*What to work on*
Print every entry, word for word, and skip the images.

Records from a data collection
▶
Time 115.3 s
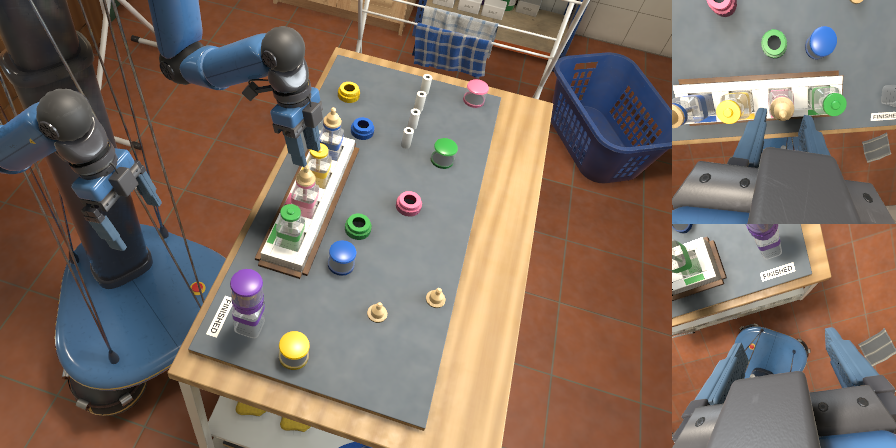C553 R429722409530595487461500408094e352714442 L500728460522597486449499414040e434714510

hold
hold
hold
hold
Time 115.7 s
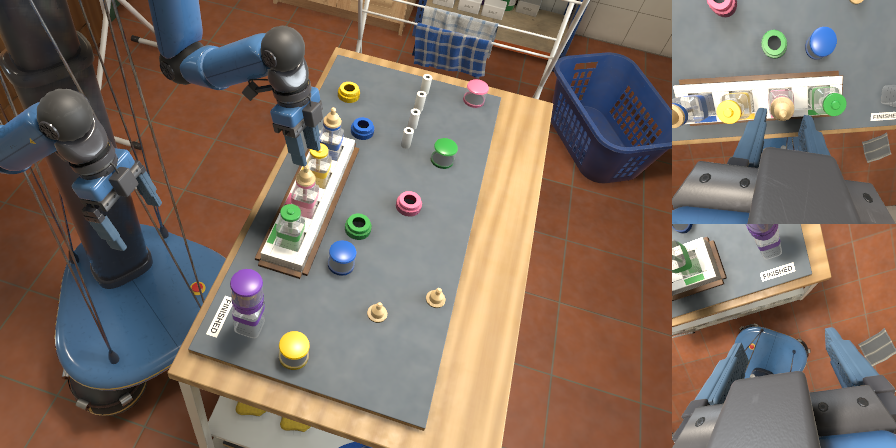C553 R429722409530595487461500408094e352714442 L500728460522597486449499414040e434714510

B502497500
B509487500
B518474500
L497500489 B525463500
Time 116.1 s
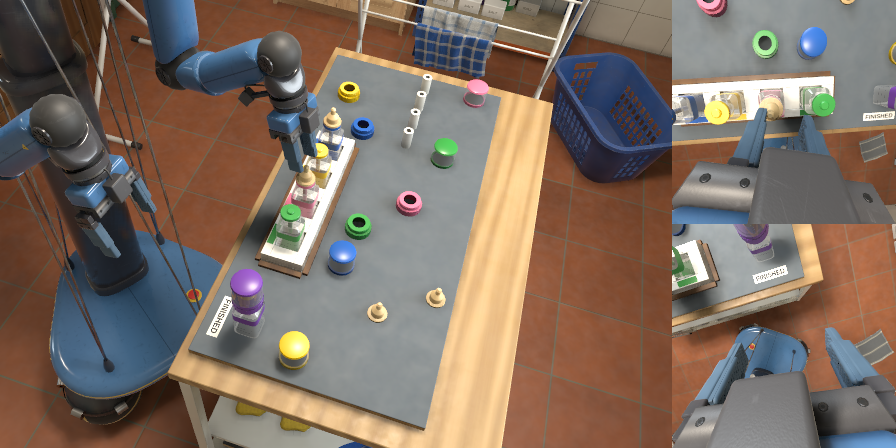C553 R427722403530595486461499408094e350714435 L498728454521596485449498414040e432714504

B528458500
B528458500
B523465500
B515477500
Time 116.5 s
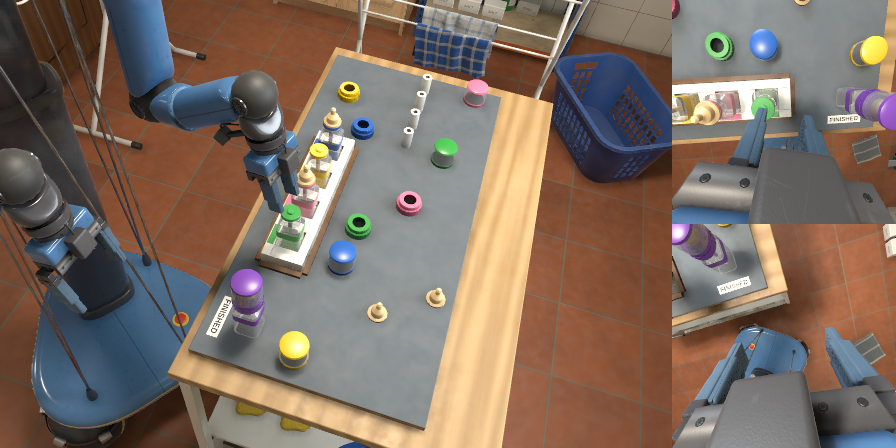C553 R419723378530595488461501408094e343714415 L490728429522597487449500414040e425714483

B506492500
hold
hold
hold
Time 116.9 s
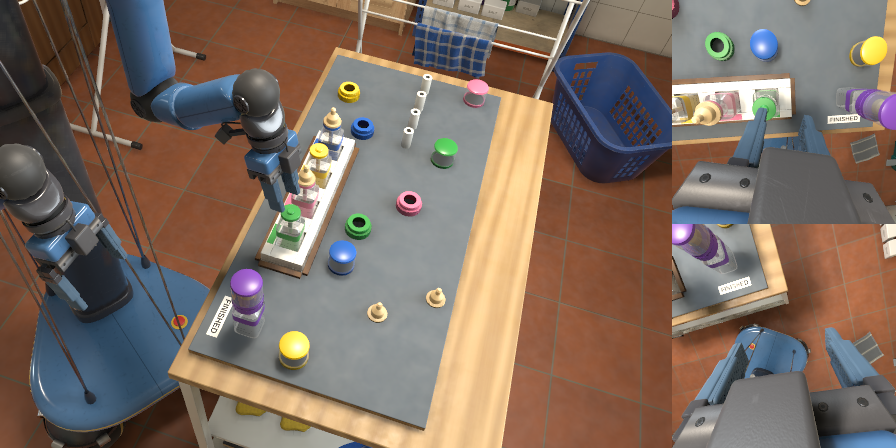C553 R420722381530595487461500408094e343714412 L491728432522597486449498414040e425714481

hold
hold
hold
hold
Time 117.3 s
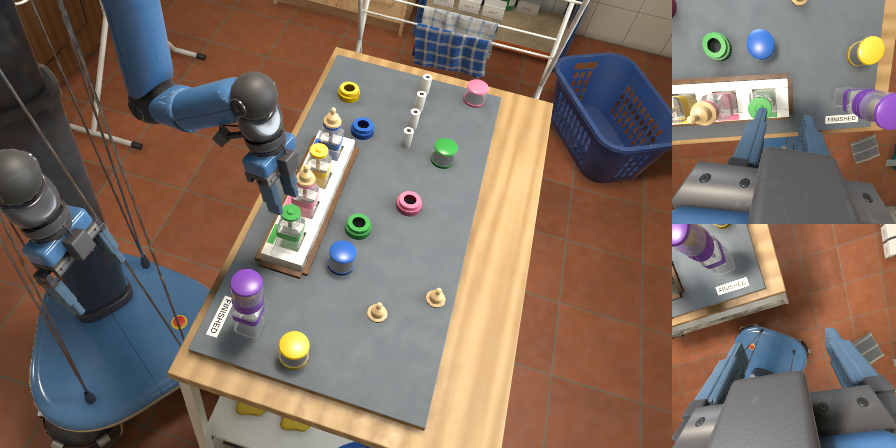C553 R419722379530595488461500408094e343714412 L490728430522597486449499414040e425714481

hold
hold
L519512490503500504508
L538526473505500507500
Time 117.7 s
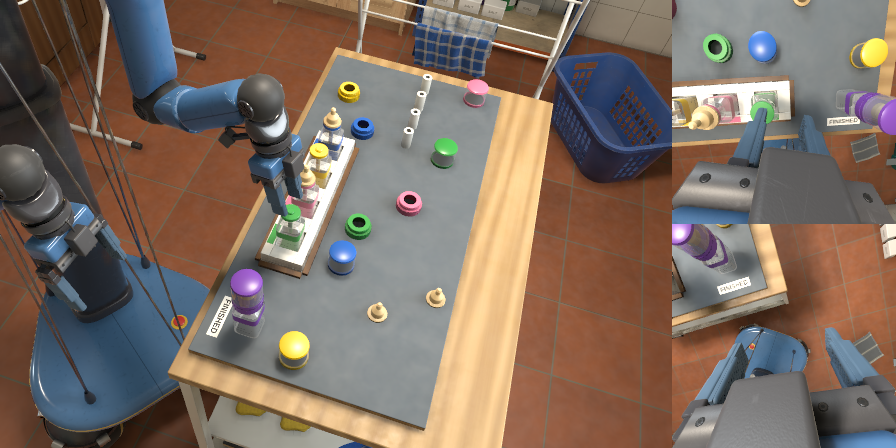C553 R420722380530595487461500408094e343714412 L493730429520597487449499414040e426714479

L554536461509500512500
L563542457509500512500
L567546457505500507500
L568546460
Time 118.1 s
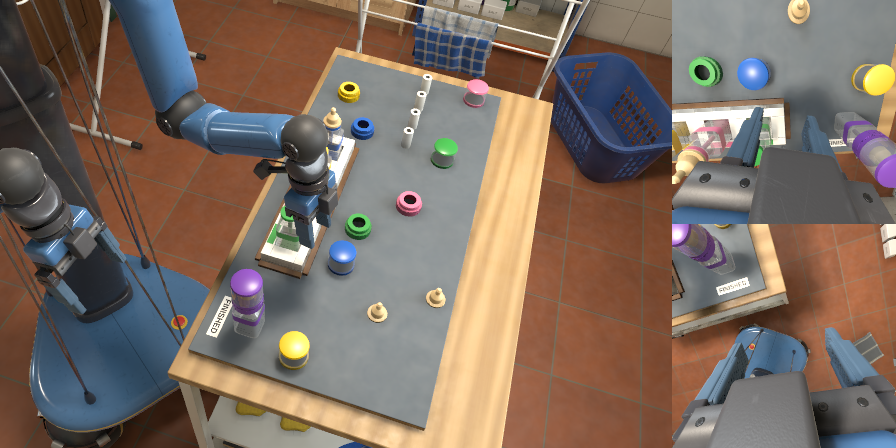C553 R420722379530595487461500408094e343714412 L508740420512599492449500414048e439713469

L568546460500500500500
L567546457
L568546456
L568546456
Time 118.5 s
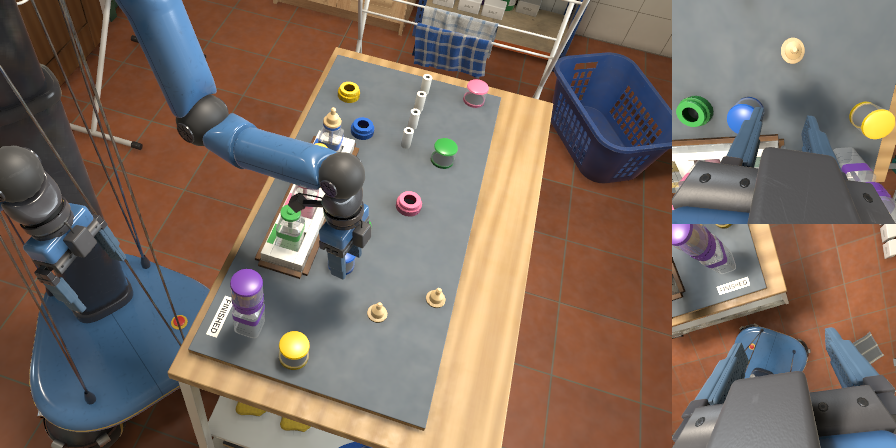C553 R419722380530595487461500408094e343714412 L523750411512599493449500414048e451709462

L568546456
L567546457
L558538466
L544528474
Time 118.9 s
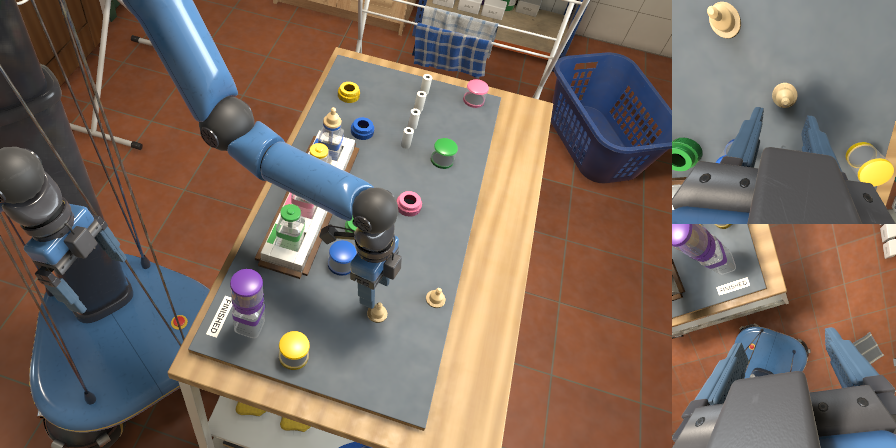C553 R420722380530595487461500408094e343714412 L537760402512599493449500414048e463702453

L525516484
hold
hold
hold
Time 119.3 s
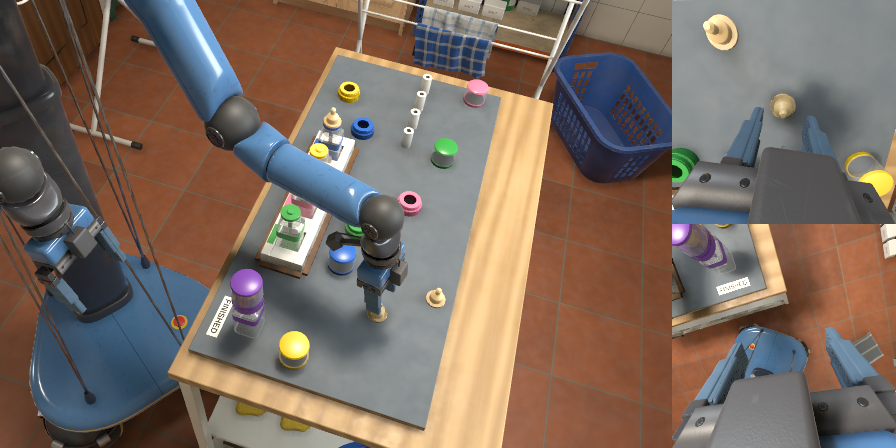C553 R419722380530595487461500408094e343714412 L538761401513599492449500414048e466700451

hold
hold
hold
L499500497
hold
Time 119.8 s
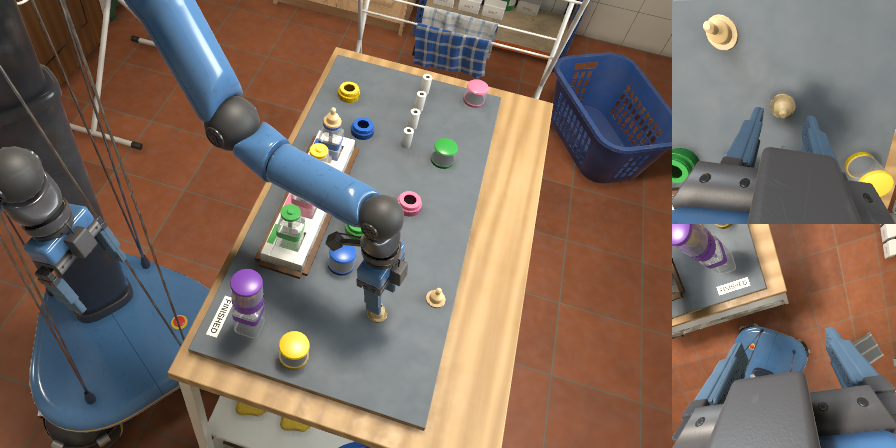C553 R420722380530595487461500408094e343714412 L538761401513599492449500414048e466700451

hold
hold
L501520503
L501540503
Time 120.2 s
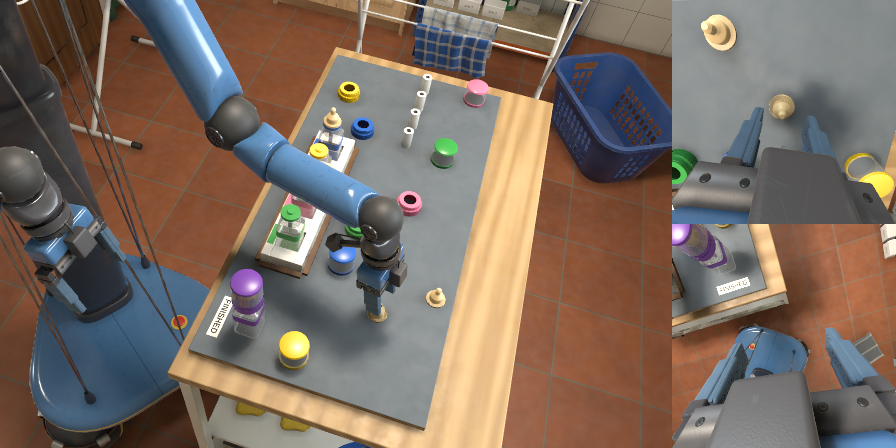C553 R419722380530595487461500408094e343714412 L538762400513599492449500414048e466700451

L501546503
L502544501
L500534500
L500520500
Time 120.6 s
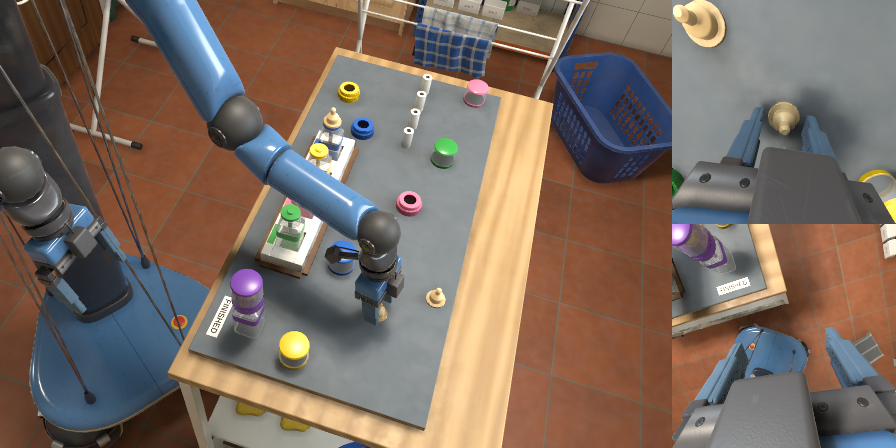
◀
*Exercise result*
Time 115.3 s
C553 R429722409530595487461500408094e352714442 L500728460522597486449499414040e434714510

hold
hold
hold
hold
Time 115.7 s
C553 R429722409530595487461500408094e352714442 L500728460522597486449499414040e434714510

B502497500
B509487500
B518474500
L497500489 B525463500
Time 116.1 s
C553 R427722403530595486461499408094e350714435 L498728454521596485449498414040e432714504

B528458500
B528458500
B523465500
B515477500
Time 116.5 s
C553 R419723378530595488461501408094e343714415 L490728429522597487449500414040e425714483

B506492500
hold
hold
hold
Time 116.9 s
C553 R420722381530595487461500408094e343714412 L491728432522597486449498414040e425714481

hold
hold
hold
hold
Time 117.3 s
C553 R419722379530595488461500408094e343714412 L490728430522597486449499414040e425714481

hold
hold
L519512490503500504508
L538526473505500507500
Time 117.7 s
C553 R420722380530595487461500408094e343714412 L493730429520597487449499414040e426714479

L554536461509500512500
L563542457509500512500
L567546457505500507500
L568546460
Time 118.1 s
C553 R420722379530595487461500408094e343714412 L508740420512599492449500414048e439713469

L568546460500500500500
L567546457
L568546456
L568546456
Time 118.5 s
C553 R419722380530595487461500408094e343714412 L523750411512599493449500414048e451709462

L568546456
L567546457
L558538466
L544528474
Time 118.9 s
C553 R420722380530595487461500408094e343714412 L537760402512599493449500414048e463702453

L525516484
hold
hold
hold
Time 119.3 s
C553 R419722380530595487461500408094e343714412 L538761401513599492449500414048e466700451

hold
hold
hold
L499500497
hold
Time 119.8 s
C553 R420722380530595487461500408094e343714412 L538761401513599492449500414048e466700451

hold
hold
L501520503
L501540503
Time 120.2 s
C553 R419722380530595487461500408094e343714412 L538762400513599492449500414048e466700451

L501546503
L502544501
L500534500
L500520500
Time 120.6 s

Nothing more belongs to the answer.